The Tribunal accepts that the Appellant had sustained injury in an accident, but on the Appellant’s own evidence to the Tribunal, he had not been confused by the questions Mr Collins had asked. The Tribunal also found that the Appellant’s account of his meetings with Klaus, specifically as to when and where they met, changed on a number of occasions. The Tribunal rejected the Appellant’s evidence that the contemporaneous notes of meetings between Mr Collins and the Appellant were inaccurate and concluded that the Appellant had deliberately changed his account in an attempt to explain away the discrepancies highlighted by HMRC. The Tribunal found, on the issue of wastage, that given the Appellant’s account that he swapped carnations for other flowers with Klaus, there should have been little or no wastage and therefore the Tribunal rejected the Appellant’s contention that the gross profit rate was affected by this issue. In rejecting the Appellant’s contention the Tribunal also bore in mind the fact that the Appellant, on his own evidence, kept no records of the wastage he purported to have, which the Tribunal found wholly implausible if, as submitted by the Appellant, it had such a significant effect on his business.

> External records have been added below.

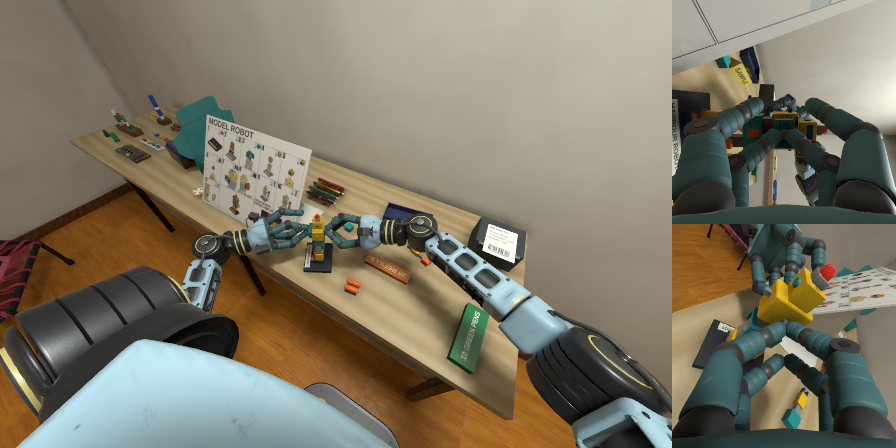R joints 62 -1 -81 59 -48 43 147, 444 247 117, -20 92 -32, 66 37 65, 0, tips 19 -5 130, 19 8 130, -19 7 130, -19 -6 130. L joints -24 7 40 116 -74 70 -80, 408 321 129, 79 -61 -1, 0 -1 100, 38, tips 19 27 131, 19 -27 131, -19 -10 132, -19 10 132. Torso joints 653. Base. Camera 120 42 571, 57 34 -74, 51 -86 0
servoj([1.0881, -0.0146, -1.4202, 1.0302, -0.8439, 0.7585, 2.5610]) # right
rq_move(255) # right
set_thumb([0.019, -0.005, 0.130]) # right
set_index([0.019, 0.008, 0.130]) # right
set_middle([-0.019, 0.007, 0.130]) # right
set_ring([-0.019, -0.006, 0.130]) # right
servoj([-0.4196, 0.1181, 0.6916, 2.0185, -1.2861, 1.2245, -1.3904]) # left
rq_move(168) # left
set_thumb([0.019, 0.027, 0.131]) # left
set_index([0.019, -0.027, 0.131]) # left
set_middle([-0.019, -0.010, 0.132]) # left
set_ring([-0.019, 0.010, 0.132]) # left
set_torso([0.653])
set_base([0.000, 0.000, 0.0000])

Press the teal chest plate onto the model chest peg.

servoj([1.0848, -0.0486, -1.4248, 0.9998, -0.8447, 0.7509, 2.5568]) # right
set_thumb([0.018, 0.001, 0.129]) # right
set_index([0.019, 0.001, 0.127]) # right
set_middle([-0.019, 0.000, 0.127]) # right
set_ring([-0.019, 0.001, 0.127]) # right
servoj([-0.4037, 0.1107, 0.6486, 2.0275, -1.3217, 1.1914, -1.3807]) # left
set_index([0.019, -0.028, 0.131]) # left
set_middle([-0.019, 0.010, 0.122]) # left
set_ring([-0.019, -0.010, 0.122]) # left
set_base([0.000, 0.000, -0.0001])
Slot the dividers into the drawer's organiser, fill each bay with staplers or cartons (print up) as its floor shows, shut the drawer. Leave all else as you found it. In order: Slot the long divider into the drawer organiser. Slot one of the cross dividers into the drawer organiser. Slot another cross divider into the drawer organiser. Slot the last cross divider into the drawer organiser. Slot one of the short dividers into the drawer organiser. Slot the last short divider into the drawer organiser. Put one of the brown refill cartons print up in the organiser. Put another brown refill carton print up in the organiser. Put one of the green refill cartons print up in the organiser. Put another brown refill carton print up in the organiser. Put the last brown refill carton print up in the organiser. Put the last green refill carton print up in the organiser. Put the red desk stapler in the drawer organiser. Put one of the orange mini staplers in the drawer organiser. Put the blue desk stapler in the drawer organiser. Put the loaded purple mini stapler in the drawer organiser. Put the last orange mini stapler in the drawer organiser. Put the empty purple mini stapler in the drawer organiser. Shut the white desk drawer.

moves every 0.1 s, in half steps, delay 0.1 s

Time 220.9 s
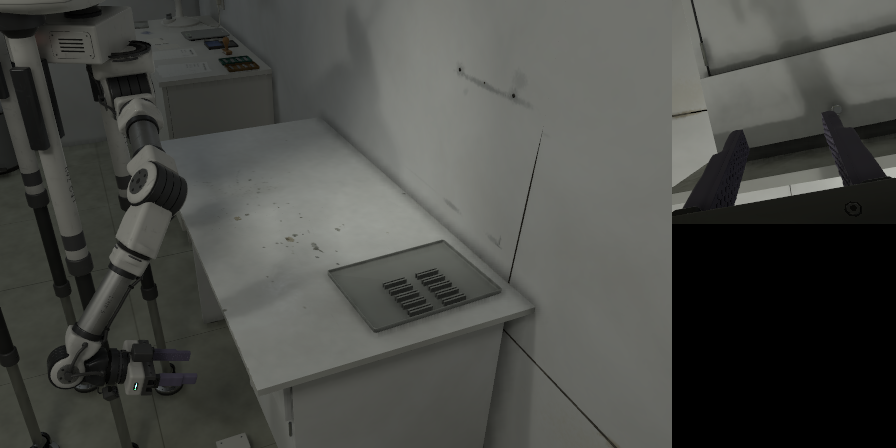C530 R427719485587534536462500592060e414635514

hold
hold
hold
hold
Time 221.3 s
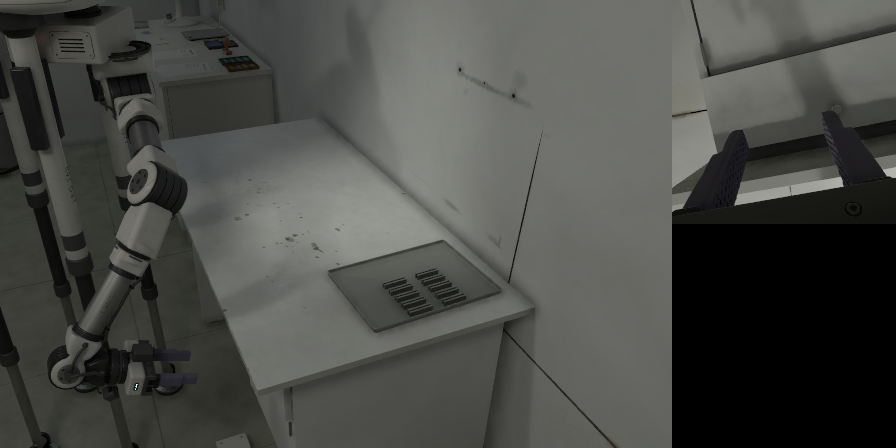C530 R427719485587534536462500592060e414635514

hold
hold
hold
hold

The Tribunal found that Mr Collins for HMRC was fair in his recalculation using GPR 25%, taking into account the GPR of 28.59% for the Appellant’s year ended 31st December 2001 and using a comparison of specific items with its actual sale price to ascertain an average GPR of 25.18%. The Tribunal therefore accepted this evidence, there being no specific evidence produced by the Appellant to challenge it.
The Tribunal found the Appellant a vague and unconvincing witness who regularly changed his account to Mr Collins during the course of the enquiry as to the nature and system of his business. The Tribunal found that no credible explanation was given by the Appellant to account for the discrepancies in his business records as highlighted by the Respondent and no evidence was produced by the Appellant upon which the Tribunal could conclude that the amendments made were incorrect. The Tribunal accepted Mr Collins’s evidence detailed in the note of meeting on 18th August 2009 that the Appellant believed it was up to Mr Collins for HMRC to ask the right questions and found this to be indicative of the Appellant’s uncooperative and evasive attitude throughout the enquiry.
The Tribunal concluded that the Appellant failed to keep adequate or accurate records to substantiate his business income. The Tribunal finds that the self assessment return for the period 2005/2006 was understated and the amendments to the Self-Assessments 2005/2006 and 2006/2007 and discovery assessments for 2002/2003, 2003/2004 and 2004/2005 against which the Appellant appeals are fair and reasonable and should remain extant.
The appeal is dismissed
The [Appellant has] [Respondents have] a right to apply for permission to appeal against this decision pursuant to Rule 39 of The Tribunal Procedure (First-tier Tribunal) (Tax Chamber) Rules 2009. The parties are referred to “Guidance to accompany a Decision from the First-tier Tribunal (Tax Chamber)” which accompanies and forms part of this decision notice.